Do ponto de vista político, Keay ressalta que o Reino Unido realmente surgiu naquela época, pois, uma vez que o Exército Republicano assumiu o controle da Irlanda e da Escócia, esses territórios se uniram politicamente à Inglaterra pela primeira vez.

“Assim, embora as estruturas políticas não tenham durado, as mudanças possibilitadas pela turbulência e o radicalismo desse período se tornariam muito importantes no desenvolvimento das ilhas britânicas nas décadas e séculos que se seguiram”, diz ela.

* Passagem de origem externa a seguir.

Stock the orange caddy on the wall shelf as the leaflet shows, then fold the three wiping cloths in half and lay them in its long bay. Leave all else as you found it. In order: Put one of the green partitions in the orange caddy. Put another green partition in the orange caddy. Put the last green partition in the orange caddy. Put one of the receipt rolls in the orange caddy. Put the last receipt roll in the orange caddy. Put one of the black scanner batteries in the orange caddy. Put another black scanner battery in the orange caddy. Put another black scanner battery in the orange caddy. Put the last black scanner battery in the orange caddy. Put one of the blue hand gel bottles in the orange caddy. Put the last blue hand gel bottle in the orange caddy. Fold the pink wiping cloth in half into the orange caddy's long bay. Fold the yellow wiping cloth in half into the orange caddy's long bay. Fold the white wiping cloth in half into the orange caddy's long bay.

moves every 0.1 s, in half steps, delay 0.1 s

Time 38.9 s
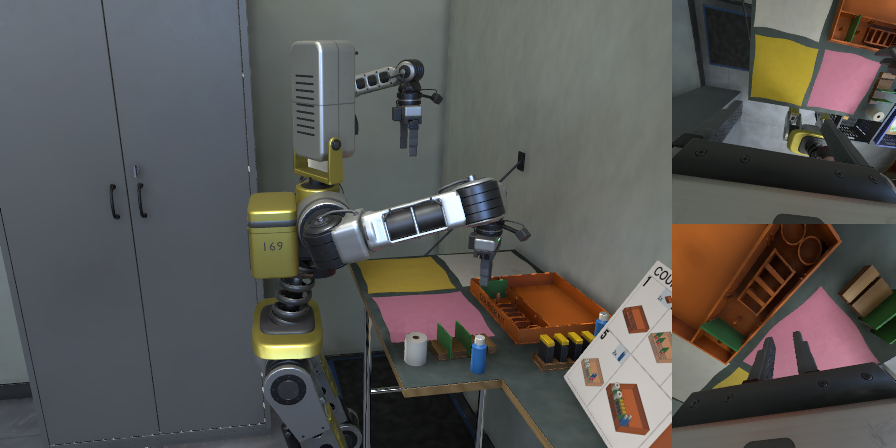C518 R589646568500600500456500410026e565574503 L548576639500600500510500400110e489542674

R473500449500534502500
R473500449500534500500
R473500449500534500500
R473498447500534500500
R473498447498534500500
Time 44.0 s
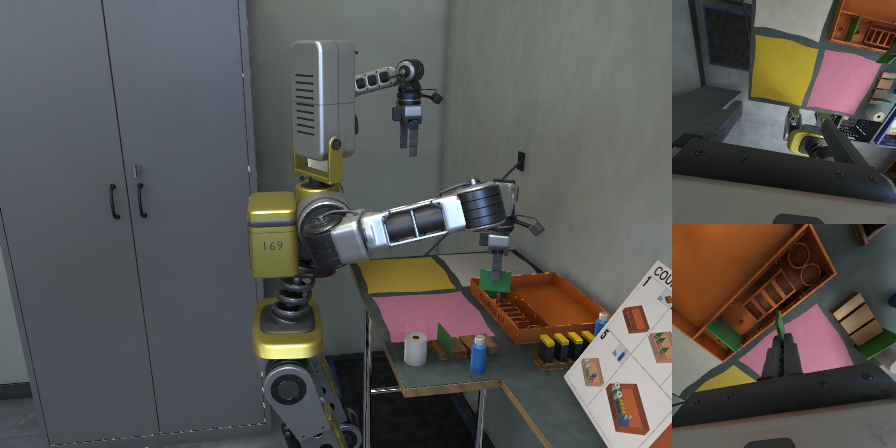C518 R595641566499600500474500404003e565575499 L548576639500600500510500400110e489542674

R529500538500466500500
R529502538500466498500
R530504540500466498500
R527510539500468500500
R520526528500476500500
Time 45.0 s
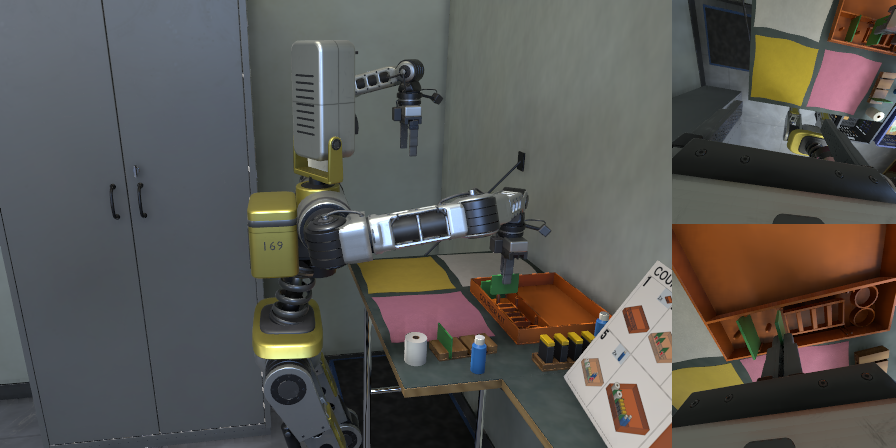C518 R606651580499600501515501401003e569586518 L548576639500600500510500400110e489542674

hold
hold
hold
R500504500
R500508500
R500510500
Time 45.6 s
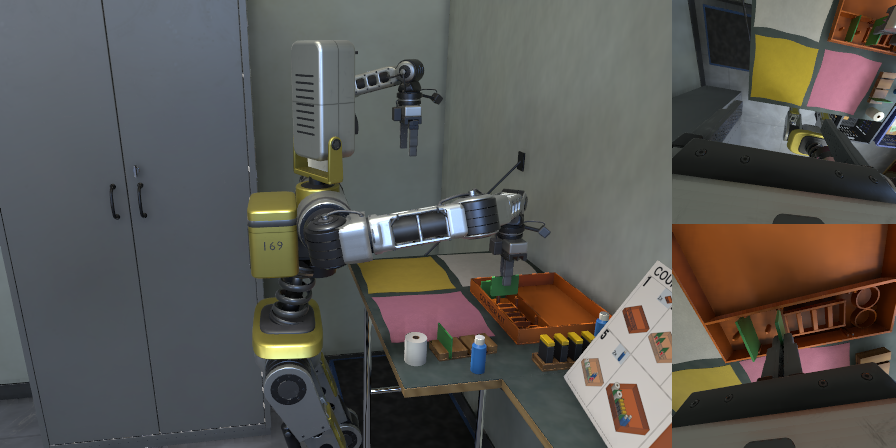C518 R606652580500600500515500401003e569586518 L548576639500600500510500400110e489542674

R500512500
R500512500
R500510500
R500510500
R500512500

A historiadora destaca que, embora o reinado de Carlos 2º tenha significado a restauração da monarquia em termos muito semelhantes aos de Carlos 1º, em 1688 houve uma série de mudanças políticas que realmente transformaram o regime ao estabelecer a obrigação do rei de consultar o Parlamento, assim como a convocação desse poder legislativo pelo menos uma vez a cada três anos. Além disso, foi estabelecida a necessidade de garantir legalmente a tolerância religiosa e a liberdade de imprensa.

“Dessa forma, uma geração após a restauração da monarquia, grandes mudanças que eram uma espécie de legado dos anos republicanos entrariam em vigor e transformariam a monarquia em, em essência, uma monarquia constitucional”, conclui Keay.